Macro woes push European shares to 3-1/2 month low

17 Nov, 2012

European shares sank to a 3-1/2-month closing low on Friday and chalked up their worst week since the end of May on persistent concerns over US fiscal policy and the euro zone debt crisis. The FTSEurofirst 300 ended down 1 percent at 1,067.45, its lowest close since August 2, taking its weekly loss to 2.7 percent.
"Investors are pretty cautious and uncertain. It's been a difficult week," said Michael Hewson, senior markets analyst at CMC Markets. "You've got a growing acceptance that there will be no quick resolution either in the US or in Europe and ... what people are starting to do is take a bit of money off the table for the year, because further upside is likely to be very limited."
Investors were focused on the economic outlook for the United States, where politicians struggled on in their bid to avert the 'fiscal cliff' of $600 billion in tax hikes and spending cuts that could jeopardise growth. Data on Friday showing an unexpected fall in US industrial output in October threw the problems facing the world's biggest economy into sharp relief. "We've hardly been talking to anyone about what's going on in Europe. Everyone's worried about America, and I think it's going to continue," said Will Hedden, a trader at IG in London.

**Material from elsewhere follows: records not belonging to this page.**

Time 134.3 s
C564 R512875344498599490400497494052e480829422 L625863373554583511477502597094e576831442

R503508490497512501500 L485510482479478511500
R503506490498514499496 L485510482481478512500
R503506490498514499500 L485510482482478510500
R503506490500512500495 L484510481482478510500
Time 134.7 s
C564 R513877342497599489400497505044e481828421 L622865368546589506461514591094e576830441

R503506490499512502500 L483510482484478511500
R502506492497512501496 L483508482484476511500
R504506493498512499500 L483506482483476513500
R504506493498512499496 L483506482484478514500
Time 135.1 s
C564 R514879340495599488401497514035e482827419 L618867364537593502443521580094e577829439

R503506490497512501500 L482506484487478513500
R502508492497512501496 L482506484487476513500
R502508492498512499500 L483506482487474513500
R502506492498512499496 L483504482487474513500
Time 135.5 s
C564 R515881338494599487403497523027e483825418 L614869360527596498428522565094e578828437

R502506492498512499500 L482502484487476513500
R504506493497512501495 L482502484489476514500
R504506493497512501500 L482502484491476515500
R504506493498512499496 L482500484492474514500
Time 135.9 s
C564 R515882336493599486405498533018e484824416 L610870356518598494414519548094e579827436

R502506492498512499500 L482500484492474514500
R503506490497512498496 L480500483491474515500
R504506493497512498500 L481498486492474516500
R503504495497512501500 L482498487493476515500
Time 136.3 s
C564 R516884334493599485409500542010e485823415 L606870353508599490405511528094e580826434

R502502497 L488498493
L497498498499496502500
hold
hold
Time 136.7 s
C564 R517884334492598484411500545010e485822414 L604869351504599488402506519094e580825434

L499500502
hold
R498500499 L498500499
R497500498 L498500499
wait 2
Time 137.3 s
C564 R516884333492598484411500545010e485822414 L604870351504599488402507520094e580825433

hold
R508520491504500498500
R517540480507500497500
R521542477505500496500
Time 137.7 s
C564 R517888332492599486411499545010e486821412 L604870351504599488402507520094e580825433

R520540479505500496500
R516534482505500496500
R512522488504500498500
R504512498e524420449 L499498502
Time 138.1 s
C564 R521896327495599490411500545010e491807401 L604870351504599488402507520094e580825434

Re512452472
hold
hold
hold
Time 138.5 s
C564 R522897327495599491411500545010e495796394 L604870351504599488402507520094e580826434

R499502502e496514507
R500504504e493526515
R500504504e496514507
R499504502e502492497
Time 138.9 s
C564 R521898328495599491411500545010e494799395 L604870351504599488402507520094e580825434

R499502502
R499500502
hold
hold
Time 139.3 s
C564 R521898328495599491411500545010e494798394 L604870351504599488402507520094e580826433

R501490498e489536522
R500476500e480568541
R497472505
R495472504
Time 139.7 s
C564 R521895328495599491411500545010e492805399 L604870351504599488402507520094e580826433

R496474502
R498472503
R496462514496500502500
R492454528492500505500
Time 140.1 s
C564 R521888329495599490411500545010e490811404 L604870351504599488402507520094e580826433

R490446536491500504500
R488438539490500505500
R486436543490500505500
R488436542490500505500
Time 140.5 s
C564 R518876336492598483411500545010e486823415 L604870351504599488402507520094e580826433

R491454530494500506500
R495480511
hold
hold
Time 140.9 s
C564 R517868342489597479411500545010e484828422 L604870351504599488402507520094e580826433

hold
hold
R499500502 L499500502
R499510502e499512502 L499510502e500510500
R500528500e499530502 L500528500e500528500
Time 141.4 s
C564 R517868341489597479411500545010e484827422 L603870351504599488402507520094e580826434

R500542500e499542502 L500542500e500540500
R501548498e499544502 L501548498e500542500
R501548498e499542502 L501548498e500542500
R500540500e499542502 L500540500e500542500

Still, uncertainty over the next steps with regard to Greece's finances also weighed on sentiment, with banking shares in the euro zone the worst hit, down 2.7 percent and giving back yet more of their recent three-month rally. Against a gloomy macro backdrop, with data released this week showing the euro zone is already back in recession, investors faced up to potential cuts to dividend payouts and fretted about corporate outlooks.
Dutch telecoms group KPN tumbled 7.1 percent, in brisk volume, on concern over the sustainability of its dividend. Trading volume in KPN stood at more than three times its 90-day daily average, against the FTSEurofirst 300 on 115 percent of its 90-day daily average. And British engineering group Melrose, which said the sales outlook for 2013 has become uncertain, was left nursing an 11.5 percent drop in its share price.